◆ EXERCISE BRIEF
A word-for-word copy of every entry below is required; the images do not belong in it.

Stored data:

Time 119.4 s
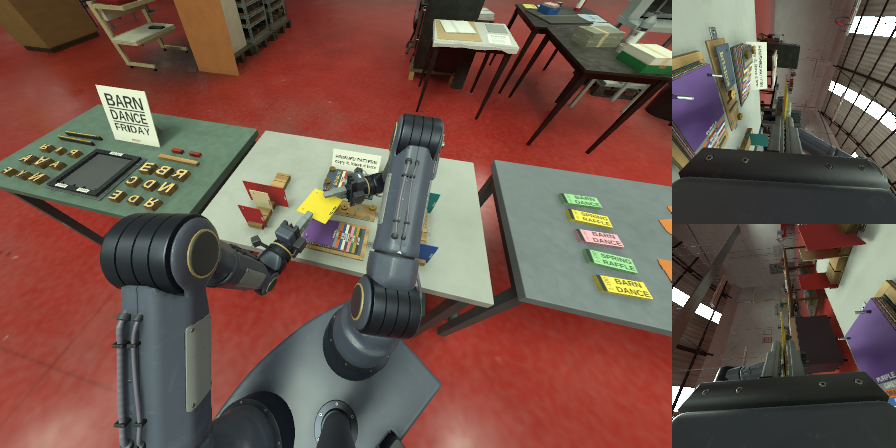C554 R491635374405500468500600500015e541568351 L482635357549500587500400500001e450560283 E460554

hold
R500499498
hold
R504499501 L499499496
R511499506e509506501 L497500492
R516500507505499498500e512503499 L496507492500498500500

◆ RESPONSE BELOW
Time 119.4 s
C554 R491635374405500468500600500015e541568351 L482635357549500587500400500001e450560283 E460554

hold
R500499498
hold
R504499501 L499499496
R511499506e509506501 L497500492
R516500507505499498500e512503499 L496507492500498500500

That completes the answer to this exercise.